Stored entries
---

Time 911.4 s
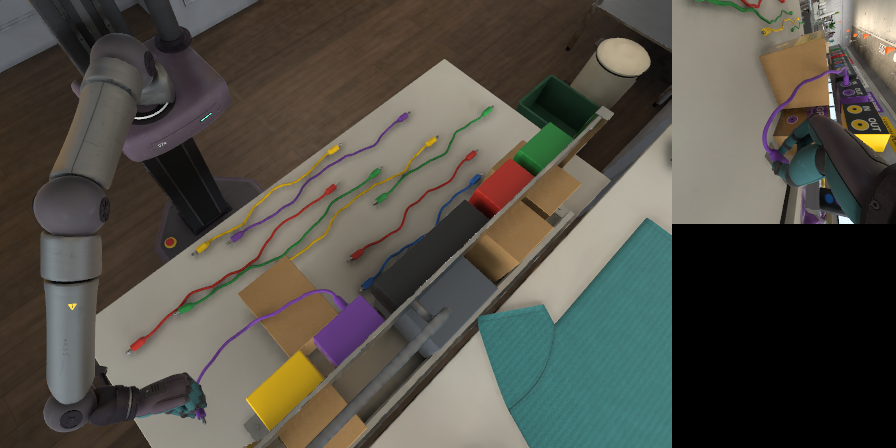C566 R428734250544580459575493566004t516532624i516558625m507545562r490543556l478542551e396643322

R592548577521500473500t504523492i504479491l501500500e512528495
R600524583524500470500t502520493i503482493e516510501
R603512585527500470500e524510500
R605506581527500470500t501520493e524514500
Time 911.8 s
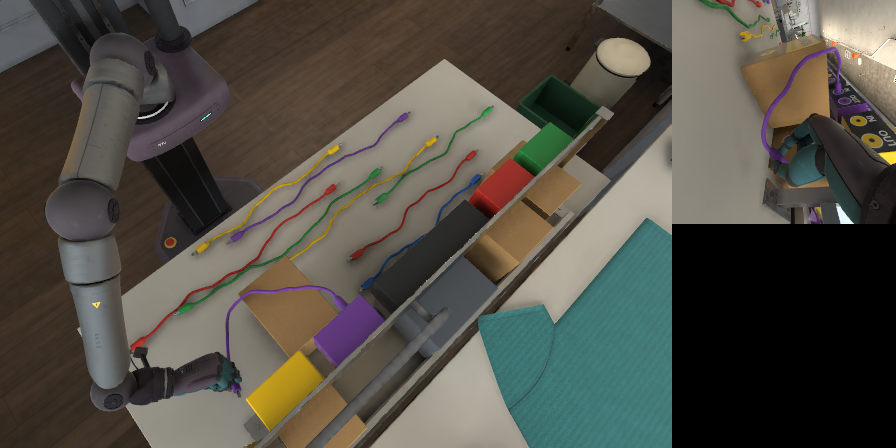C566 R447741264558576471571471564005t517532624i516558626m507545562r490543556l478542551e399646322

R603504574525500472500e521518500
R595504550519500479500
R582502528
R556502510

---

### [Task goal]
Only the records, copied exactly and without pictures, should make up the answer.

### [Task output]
Time 911.4 s
C566 R428734250544580459575493566004t516532624i516558625m507545562r490543556l478542551e396643322

R592548577521500473500t504523492i504479491l501500500e512528495
R600524583524500470500t502520493i503482493e516510501
R603512585527500470500e524510500
R605506581527500470500t501520493e524514500
Time 911.8 s
C566 R447741264558576471571471564005t517532624i516558626m507545562r490543556l478542551e399646322

R603504574525500472500e521518500
R595504550519500479500
R582502528
R556502510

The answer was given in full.